Figura 2. Emplazamiento de la palloza y construcciones con techos de paja en Europa

Del estudio publicado (English Heritage, 2000) se estima en casi dos millones las construcciones con cubiertas de paja, un millón construidas antes del año 1800, presentando una mayor densidad en la zona sur de Gran Bretaña (Figura 3), (LABC, 2009). Para el caso de Escocia (Walter, 1996), se distribuyen en siete áreas, en función de las técnicas constructivas empleadas (Figura 4). Tanto Inglaterra como Escocia están históricamente más relacionadas con las pallozas, pero son numerosas las civilizaciones en los cinco continentes que han llegado de modo independiente a soluciones constructivas similares: Kuélap (Perú); Ogimochi (Japón) o Nimule (Sudán).

Figura 3. Distribución geográfica cubiertas de paja "thatched buildings" en Inglaterra

Figura 4. Distribución zonal de cubiertas de paja según técnicas constructivas en Escocia

Antecedentes históricos

Las primeras referencias se encuentran en construcciones prerromanas asociadas a la cultura castreña, característica del noroeste de España, con viviendas circulares (Villares, 1984). Algunas de ellas se han mantenido habitadas hasta hace muy poco. En el año 1990 se deshabita la última palloza en Salgueiras, Navia de Suarna, Galicia. La palloza como unidad es un estado de supervivencia donde convivían animales y personas, bajo el mismo techo, en un espacio único, manteniendo una resistencia frente a adversas condiciones climáticas, combinando el uso como vivienda, establo y almacén; una máquina energética para combatir los meses de invierno, en torno al lar central (del latín, hogar). La palloza ha funcionado como tecnología punta durante siglos para las prestaciones requeridas.

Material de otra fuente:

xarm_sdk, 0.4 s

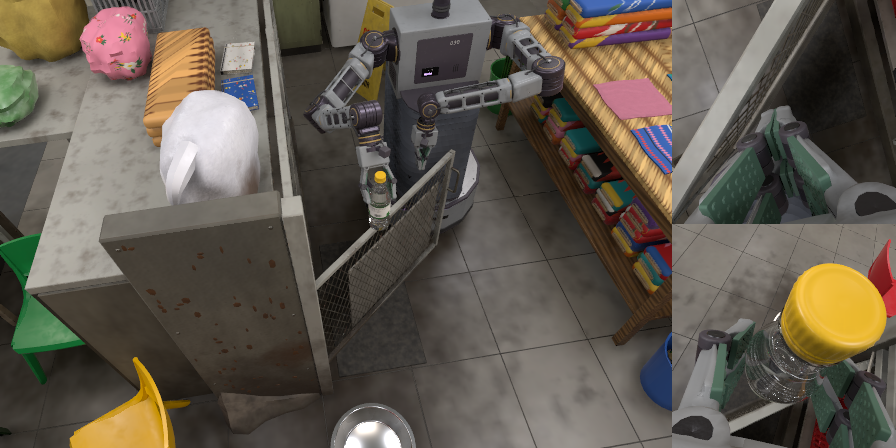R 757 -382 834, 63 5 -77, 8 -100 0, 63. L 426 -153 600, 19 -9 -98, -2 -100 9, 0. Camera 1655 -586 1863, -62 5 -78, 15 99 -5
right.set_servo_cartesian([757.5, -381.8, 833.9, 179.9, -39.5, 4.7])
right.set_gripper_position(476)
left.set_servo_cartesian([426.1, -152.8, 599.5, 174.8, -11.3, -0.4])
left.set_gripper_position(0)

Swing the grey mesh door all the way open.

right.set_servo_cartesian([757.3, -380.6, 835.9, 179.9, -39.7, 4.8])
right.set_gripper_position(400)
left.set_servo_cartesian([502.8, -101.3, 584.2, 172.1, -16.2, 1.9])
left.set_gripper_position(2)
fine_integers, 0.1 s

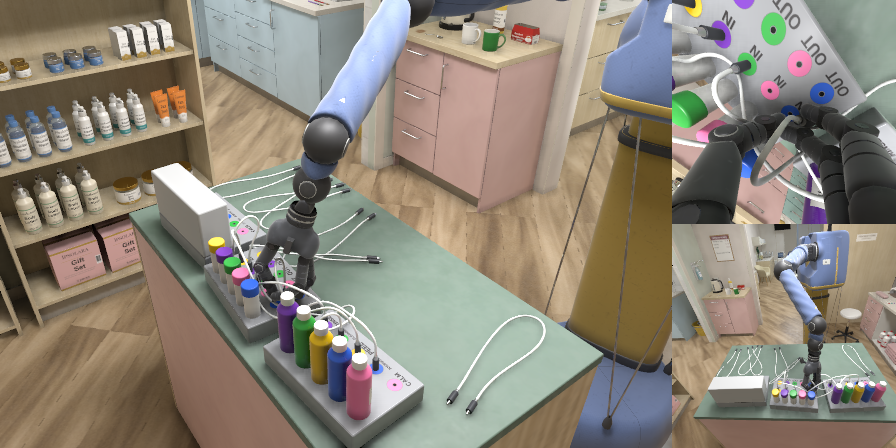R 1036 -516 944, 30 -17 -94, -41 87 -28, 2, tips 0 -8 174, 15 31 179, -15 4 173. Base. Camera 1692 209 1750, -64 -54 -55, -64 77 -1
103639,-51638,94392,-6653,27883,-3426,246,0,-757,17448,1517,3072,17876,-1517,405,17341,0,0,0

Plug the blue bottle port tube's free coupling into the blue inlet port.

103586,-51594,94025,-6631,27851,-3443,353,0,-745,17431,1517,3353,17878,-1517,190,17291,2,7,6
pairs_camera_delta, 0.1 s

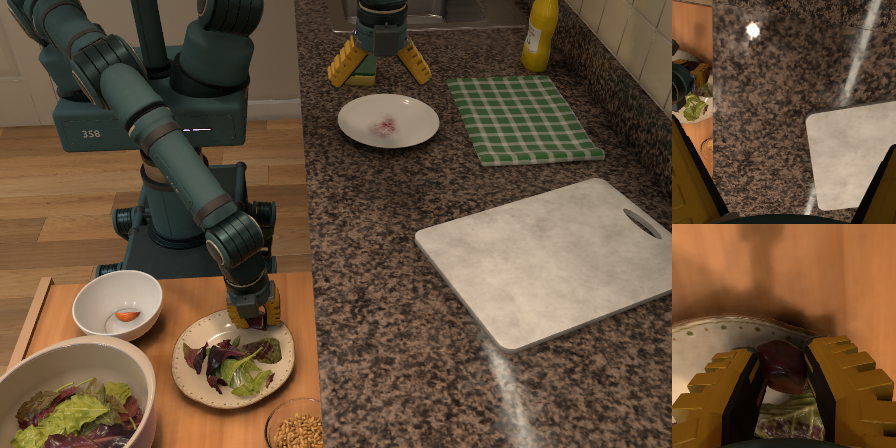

Su funcionamiento se basa en el mismo criterio que ha puesto en valor toda la arquitectura tradicional, el acierto-error.

Sistema constructivo

Son construcciones situadas a media ladera, sin orientación determinada. La zona de establo se sitúa en la parte baja, aprovechando la pendiente natural del terreno y favoreciendo las escorrentías de aguas y purines. Su planta es circular o elíptica, con muros de piedra (granito, pizarra) sobre los que se apoya una amplia cubierta realizada con entramado de maderas de roble, castaño y techo de paja de centeno. El suelo se ejecuta mediante tierra compactada y encamado de paja alternada con enlosado de pizarra. La distribución interior se realiza en un espacio único compartido por personas y ganado, separados mediante entablado de madera. Únicamente tiene dos puertas, a veces solo una, para el acceso del ganado y personas, y algunos ventanucos, que permiten la entrada de luz exterior, minimizando las pérdidas energéticas. El punto fuerte y a su vez débil es su cubierta. Se ejecuta con paja de centeno sin trillar, entera, denominada "cuelmo", atada a la estructura de madera con la misma paja retorcida, "vincayos", especialización que ha generado el oficio de "teitador". La paja de centeno es una materia prima de ámbito local, con un bajo coste ambiental asociado, considerado como un material sostenible. El empleo de cubiertas de paja minimiza los costes medioambientales y de consumo de energía en su extracción, transporte y transformación del material, durante su uso y mantenimiento. La cubrición se forma con espesores desde 50 cm a 80 cm, que con las renovaciones periódicas de material puede llegar al metro de espesor. En ocasiones, también es posible encontrar, bajo la paja, una primera base de escobas (xesta, citysus scoparius), o brezo (urz, calluna vulgaris).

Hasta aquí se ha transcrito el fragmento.